FORT MEADE, Md. — An exhaustive search for government records assessing the impact of the WikiLeaks disclosures could delay the court-martial of the Army private charged with causing the biggest intelligence leak in U.S. history, a military judge said Wednesday.
With the defense accusing prosecutors of sitting on evidence potentially favorable to Pfc. Bradley Manning, the judge indicated she would consider his lawyers' request for a stay of proceedings. The trial is set to begin Sept. 21.
"The court is certainly willing to entertain any good-cause motions for continuance," Col. Denise Lind said from the bench during a pretrial hearing at Fort Meade that is scheduled to continue through Friday.
Lind didn't say when she would rule on the defense motion.
Manning, a 24-year-old Crescent, Okla., native, is charged with knowingly aiding al-Qaida in the Arabian Peninsula by allegedly causing hundreds of thousands of classified war logs, video clips and diplomatic cables to be published on the secret-sharing website WikiLeaks. Authorities say he downloaded the files from a Defense Department network while working as an intelligence analyst in Baghdad in 2009 and 2010.
Manning's lawyers are seeking dismissal of 10 of the 22 charges he faces.

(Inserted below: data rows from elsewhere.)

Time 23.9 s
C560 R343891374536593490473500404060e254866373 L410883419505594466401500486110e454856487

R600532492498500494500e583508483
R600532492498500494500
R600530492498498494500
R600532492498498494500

Wednesday's debate focused in part on an FBI "impact assessment" that prosecutors first mentioned in a May 31 court filing. Lead Prosecutor Maj. Ashden Fein said prosecutors have already given the defense nearly 9,000 pages of FBI investigative records and a draft State Department assessment of the effects of the WikiLeaks disclosures on U.S. foreign relations.
Lind grilled lead prosecutor Maj. Ashden Fein most of the afternoon about whether his team is meeting its obligation to disclose any evidence it uncovers that could aid in the preparation of Manning's defense.
Defense attorneys have been battling for months for access to hundreds of thousands of pages of evidence that they say could help Manning's side. They say the documents they have been given by prosecutors are sometimes heavily redacted and virtually useless.
Lind didn't buy Fein's argument that with nearly 450,000 pages of such records already in their possession, Manning's lawyers are trying to delay the trial by making overly broad requests for documents. She questioned Fein sternly about how he would handle any defense-friendly information in some Defense Intelligence Agency records prosecutors are reviewing.
"Is the government going to look at this with an eye to the defense counsel?" she asked.
"We absolutely will, your honor," Fein replied.
"Are you going to hold onto it until they request it?"
"No, your honor, we will not," Fein said.
The defense is also seeking records from the CIA, the Justice Department, the Office of the Director of National Intelligence and several other civilian and military agencies. Lead defense attorney David Coombs maintains that the classified damage assessments probably concluded the leaks attributed to Manning did little damage to national security or U.S. interests.
None of damage assessments has been publicly released.
The material Manning is suspected of leaking includes hundreds of thousands of sensitive reports on foreign governments and leaders, Iraq and Afghanistan war logs and a 2007 video clip of a U.S. helicopter crew gunning down 11 men later found to include a Reuters news photographer and his driver. As for the video clip, the Pentagon concluded the troops acted appropriately, having mistaken the camera equipment for weapons.
The U.S. government claimed the disclosures endangered lives and security. Manning supporters say the leaks exposed war crimes and triggered pro-democracy uprisings in the Middle East.